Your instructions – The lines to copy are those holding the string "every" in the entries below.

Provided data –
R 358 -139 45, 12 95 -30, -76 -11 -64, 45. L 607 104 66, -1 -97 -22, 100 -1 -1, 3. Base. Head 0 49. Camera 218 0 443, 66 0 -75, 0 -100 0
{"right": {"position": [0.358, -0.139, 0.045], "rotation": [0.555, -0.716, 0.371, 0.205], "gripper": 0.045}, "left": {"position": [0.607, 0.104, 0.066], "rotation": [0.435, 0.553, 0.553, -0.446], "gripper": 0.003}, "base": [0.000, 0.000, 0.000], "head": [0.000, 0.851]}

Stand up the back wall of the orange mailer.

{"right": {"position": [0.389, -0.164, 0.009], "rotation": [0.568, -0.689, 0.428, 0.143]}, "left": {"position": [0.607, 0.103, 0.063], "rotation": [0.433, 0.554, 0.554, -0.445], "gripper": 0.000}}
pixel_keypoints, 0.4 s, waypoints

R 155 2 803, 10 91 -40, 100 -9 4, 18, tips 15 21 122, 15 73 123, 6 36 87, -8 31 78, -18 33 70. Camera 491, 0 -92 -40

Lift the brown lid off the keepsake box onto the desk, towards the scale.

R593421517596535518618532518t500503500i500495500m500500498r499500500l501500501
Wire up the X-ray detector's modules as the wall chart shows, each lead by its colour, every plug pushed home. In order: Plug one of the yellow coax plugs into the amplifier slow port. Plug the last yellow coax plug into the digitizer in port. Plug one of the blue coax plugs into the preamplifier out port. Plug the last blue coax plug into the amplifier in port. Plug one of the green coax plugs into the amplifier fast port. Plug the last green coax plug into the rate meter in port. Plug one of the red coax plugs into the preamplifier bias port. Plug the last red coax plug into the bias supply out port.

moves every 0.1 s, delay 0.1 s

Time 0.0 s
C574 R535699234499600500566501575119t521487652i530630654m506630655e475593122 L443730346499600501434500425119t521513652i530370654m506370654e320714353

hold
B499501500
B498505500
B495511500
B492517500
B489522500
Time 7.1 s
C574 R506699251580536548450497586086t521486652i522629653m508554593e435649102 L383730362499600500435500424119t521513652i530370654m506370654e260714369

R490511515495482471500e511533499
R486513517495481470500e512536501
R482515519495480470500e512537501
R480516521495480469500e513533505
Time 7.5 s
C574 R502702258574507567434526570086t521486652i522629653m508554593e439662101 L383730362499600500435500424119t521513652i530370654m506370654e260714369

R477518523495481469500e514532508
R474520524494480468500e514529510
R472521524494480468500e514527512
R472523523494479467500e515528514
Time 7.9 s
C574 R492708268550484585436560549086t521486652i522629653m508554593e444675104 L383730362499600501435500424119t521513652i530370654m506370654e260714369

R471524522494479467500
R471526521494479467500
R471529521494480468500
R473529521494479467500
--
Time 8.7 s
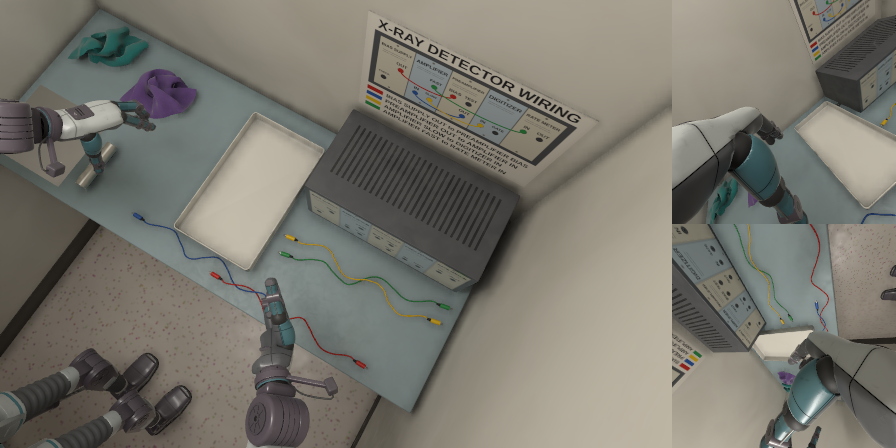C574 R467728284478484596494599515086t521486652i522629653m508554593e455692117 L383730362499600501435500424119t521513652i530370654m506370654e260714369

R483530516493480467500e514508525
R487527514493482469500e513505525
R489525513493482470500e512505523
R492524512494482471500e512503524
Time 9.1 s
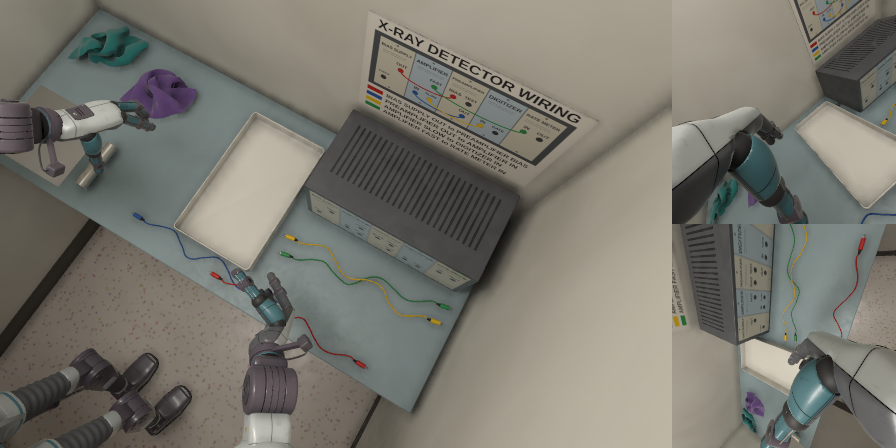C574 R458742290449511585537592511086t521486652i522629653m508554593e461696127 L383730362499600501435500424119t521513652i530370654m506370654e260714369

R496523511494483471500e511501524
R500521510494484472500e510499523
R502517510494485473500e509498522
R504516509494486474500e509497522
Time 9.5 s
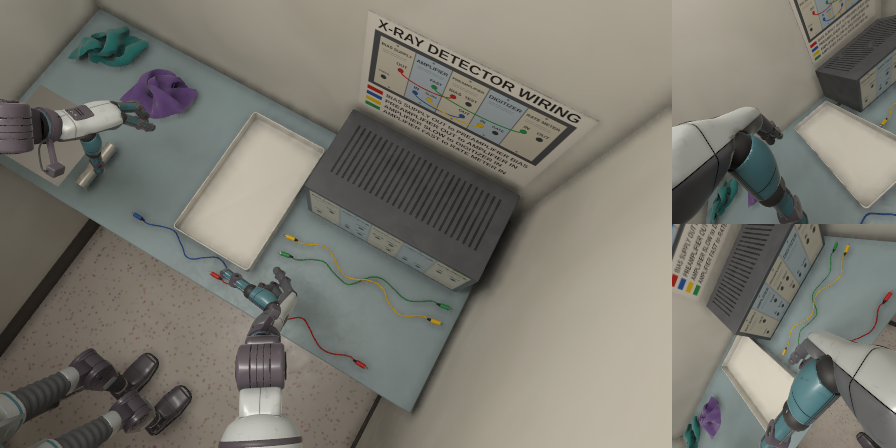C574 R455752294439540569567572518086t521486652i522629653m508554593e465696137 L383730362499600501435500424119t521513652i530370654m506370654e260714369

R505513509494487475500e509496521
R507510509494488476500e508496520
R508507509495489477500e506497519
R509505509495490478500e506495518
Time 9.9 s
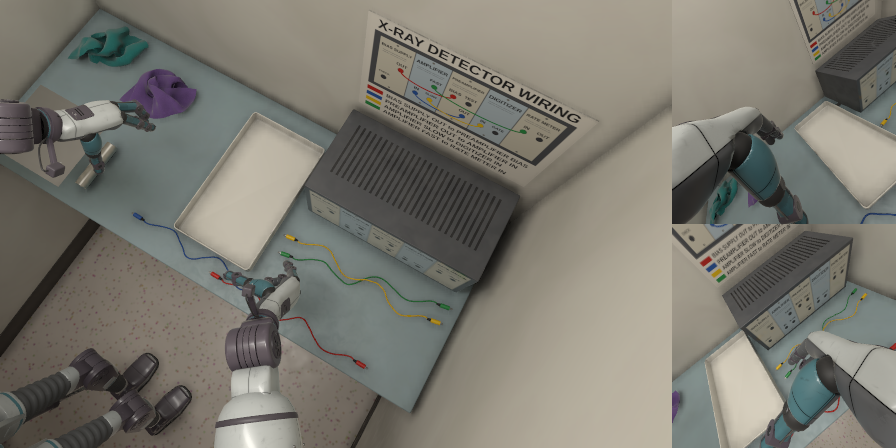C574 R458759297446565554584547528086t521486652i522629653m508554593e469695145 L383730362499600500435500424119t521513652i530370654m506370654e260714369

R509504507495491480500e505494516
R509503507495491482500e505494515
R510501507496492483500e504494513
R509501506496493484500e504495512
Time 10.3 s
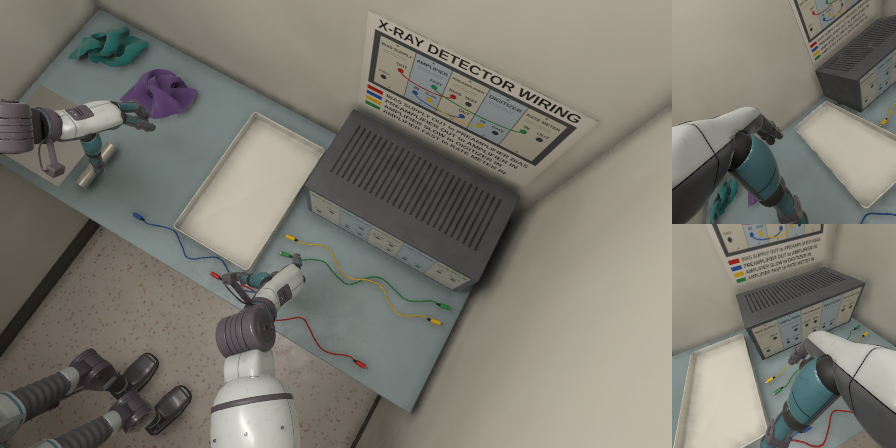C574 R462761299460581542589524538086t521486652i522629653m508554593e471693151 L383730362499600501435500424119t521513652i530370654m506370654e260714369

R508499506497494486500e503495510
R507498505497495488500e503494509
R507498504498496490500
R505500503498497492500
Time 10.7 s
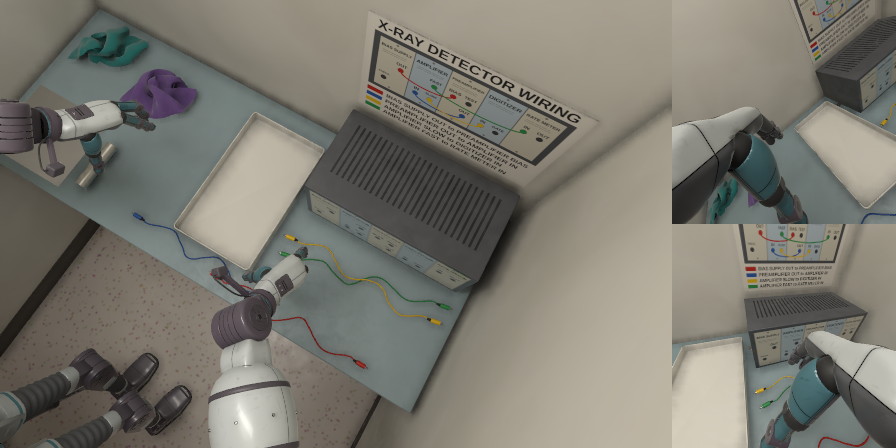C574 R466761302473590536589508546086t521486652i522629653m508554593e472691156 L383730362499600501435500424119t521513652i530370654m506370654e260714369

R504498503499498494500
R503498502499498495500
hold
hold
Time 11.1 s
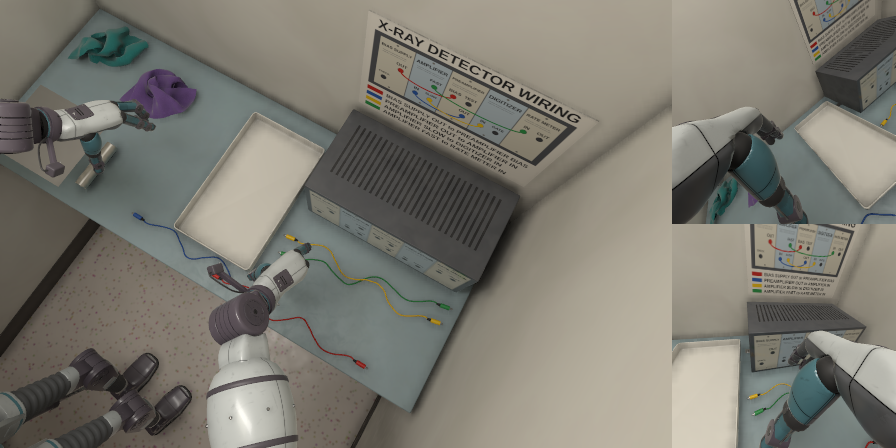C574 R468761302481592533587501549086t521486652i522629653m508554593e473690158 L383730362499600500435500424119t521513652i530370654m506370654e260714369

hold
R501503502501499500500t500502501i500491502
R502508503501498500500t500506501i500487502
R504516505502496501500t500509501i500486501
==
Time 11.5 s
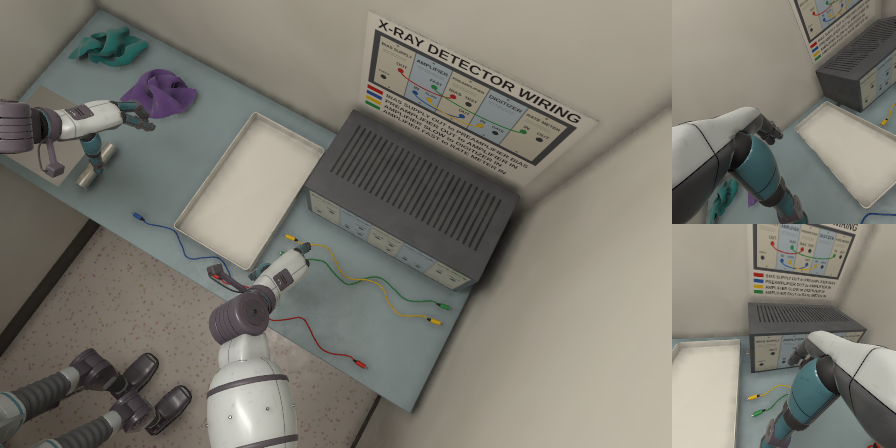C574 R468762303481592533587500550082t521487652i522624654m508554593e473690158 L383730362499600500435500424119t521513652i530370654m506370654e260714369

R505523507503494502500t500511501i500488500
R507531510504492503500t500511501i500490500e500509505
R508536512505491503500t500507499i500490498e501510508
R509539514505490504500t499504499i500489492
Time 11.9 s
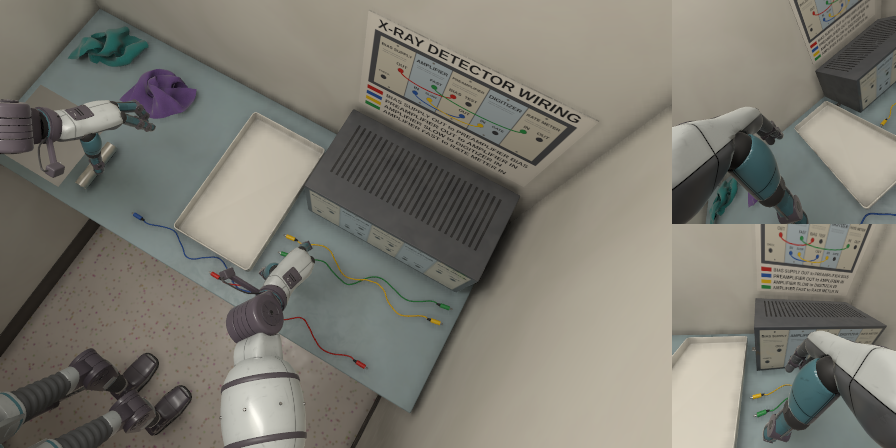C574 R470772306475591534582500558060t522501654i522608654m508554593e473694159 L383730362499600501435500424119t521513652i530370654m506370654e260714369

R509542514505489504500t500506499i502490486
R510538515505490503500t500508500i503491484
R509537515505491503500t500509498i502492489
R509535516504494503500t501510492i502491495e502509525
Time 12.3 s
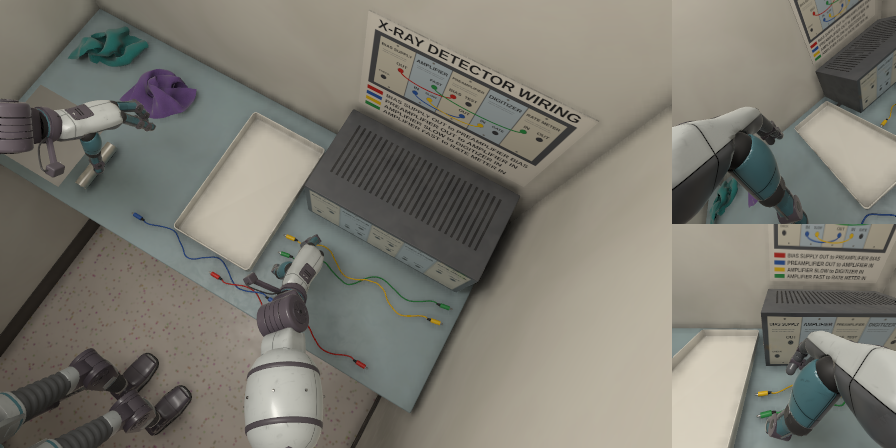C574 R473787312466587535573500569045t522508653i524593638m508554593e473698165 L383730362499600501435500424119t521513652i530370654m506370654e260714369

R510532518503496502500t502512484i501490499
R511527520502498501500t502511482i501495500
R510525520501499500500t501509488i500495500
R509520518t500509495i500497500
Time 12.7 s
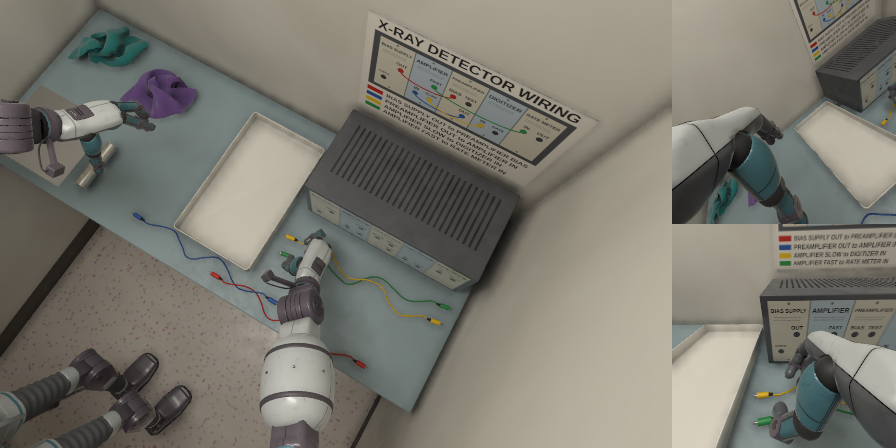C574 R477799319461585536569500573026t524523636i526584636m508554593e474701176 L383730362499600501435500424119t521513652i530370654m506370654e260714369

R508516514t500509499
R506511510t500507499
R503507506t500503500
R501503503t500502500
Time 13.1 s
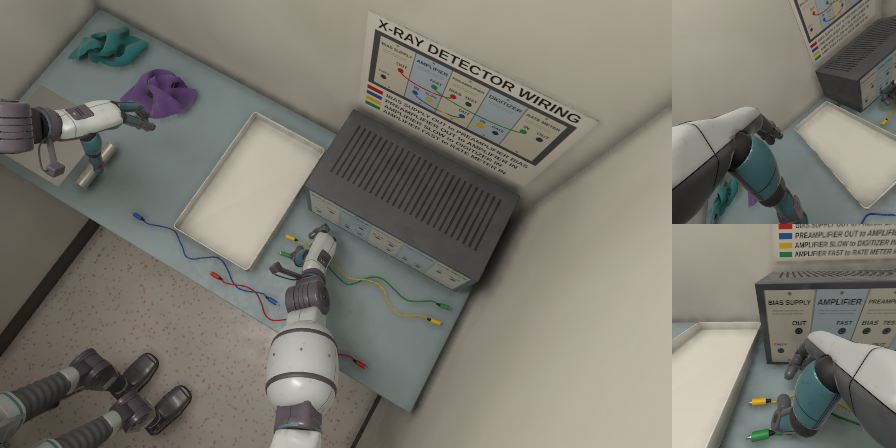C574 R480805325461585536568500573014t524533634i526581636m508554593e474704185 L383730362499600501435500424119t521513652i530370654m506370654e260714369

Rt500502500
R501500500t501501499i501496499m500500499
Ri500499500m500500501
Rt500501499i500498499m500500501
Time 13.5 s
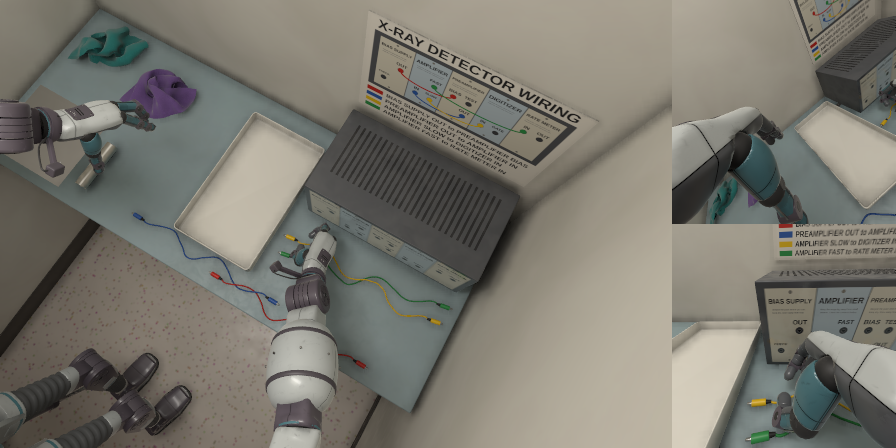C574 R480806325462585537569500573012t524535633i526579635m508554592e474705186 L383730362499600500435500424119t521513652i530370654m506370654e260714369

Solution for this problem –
Wire up the X-ray detector's modules as the wall chart shows, each lead by its colour, every plug pushed home. In order: Plug one of the yellow coax plugs into the amplifier slow port. Plug the last yellow coax plug into the digitizer in port. Plug one of the blue coax plugs into the preamplifier out port. Plug the last blue coax plug into the amplifier in port. Plug one of the green coax plugs into the amplifier fast port. Plug the last green coax plug into the rate meter in port. Plug one of the red coax plugs into the preamplifier bias port. Plug the last red coax plug into the bias supply out port.
moves every 0.1 s, delay 0.1 s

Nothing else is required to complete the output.